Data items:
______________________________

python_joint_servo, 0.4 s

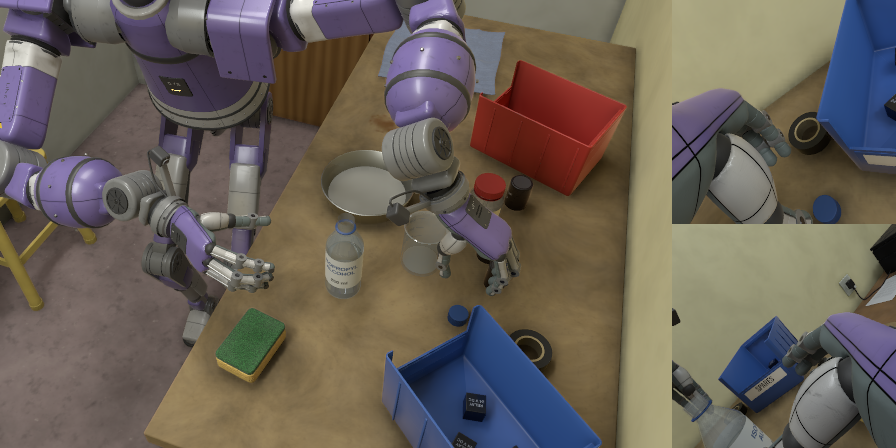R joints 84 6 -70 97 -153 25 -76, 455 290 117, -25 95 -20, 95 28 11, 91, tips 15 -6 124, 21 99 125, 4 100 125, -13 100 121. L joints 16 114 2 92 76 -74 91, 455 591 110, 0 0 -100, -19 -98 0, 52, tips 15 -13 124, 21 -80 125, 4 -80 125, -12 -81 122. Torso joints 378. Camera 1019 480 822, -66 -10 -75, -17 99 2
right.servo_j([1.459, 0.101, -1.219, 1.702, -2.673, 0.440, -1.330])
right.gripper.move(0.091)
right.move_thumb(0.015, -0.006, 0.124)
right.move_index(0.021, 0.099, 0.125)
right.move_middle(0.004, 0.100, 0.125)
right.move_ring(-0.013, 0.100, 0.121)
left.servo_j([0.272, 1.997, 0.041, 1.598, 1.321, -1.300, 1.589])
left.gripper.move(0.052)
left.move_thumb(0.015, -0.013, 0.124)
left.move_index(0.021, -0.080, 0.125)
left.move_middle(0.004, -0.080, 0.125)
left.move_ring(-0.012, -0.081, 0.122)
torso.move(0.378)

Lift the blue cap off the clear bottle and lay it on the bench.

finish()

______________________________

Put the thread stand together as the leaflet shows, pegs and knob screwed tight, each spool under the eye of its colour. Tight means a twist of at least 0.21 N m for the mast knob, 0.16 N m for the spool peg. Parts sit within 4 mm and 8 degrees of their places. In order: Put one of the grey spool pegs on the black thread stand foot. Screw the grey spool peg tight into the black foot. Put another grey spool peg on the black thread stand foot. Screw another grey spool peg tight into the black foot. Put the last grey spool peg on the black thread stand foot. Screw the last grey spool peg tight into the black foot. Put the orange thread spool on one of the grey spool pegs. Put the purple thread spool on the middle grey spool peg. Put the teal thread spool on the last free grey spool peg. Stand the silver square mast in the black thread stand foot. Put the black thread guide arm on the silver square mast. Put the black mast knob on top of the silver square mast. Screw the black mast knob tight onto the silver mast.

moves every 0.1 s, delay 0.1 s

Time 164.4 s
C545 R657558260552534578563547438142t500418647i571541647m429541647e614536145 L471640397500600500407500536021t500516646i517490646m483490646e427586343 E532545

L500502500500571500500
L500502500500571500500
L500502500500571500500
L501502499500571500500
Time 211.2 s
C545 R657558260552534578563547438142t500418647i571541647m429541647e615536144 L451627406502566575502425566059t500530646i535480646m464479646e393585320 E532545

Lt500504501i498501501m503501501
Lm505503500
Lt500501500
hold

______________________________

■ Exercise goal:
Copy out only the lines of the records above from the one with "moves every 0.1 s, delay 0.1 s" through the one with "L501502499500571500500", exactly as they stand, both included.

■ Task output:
moves every 0.1 s, delay 0.1 s

Time 164.4 s
C545 R657558260552534578563547438142t500418647i571541647m429541647e614536145 L471640397500600500407500536021t500516646i517490646m483490646e427586343 E532545

L500502500500571500500
L500502500500571500500
L500502500500571500500
L501502499500571500500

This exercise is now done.